Researchers from the MIT Computer Science and Artificial Intelligence Laboratory (CSAIL) and Google Research introduced “the alchemist”, A model that provides unprecedented precision in controlling the properties of materials in images. This innovative tool tackles an important challenge encountered by users of generative text models in the image: carrying out detailed and precise material properties.

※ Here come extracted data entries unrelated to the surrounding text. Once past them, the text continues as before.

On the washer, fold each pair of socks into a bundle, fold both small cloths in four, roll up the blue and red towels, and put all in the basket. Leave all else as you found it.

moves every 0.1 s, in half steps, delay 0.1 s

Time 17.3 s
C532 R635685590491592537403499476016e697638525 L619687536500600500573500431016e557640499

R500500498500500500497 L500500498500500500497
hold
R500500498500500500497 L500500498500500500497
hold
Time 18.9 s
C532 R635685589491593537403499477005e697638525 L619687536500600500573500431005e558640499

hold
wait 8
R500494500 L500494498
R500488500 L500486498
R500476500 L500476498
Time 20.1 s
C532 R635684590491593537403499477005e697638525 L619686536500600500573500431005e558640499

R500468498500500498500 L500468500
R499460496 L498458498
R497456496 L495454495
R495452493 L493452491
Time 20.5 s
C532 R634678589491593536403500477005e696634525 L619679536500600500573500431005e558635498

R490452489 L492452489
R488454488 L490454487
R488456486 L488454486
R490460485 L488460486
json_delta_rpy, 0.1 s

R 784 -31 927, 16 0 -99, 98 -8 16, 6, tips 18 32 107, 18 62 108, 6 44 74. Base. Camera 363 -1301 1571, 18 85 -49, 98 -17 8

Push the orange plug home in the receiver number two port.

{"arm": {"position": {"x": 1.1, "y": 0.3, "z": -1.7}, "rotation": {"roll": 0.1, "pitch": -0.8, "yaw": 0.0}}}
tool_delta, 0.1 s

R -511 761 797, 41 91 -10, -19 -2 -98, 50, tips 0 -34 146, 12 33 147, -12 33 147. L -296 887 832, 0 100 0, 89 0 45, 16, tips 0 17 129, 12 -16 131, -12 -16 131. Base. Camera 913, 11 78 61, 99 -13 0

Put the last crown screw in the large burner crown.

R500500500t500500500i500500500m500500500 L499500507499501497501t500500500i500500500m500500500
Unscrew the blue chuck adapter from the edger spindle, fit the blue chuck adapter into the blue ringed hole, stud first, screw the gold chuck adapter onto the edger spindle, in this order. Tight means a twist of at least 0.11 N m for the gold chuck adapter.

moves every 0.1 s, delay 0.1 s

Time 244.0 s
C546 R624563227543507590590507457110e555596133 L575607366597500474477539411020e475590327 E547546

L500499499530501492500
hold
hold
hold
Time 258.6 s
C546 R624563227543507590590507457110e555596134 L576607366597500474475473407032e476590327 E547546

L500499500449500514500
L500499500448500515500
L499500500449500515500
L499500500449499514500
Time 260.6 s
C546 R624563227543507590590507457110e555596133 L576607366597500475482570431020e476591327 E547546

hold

Alchemist Allows users to modify four key attributes of real images generated by AI:
- Roughness
- Metacicity
- Albedo
- Transparency
Alchemist takes any photo as input and allows users to adjust each property in a continuous scale of -1 to 1, creating a new visual. The magic behind it lies in its dissemination diffusion model, specifically stable diffusion 1.5. This text model in the image is known for its photorealistic results and its editing capacities. Unlike previous diffusion systems which have focused on higher level changes (such as exchange of objects or the modification of the depth of the image), the alchemist takes care of low -level attributes. Its unique interface based on sliders surpasses other methods, allowing precise adjustments to the properties of materials.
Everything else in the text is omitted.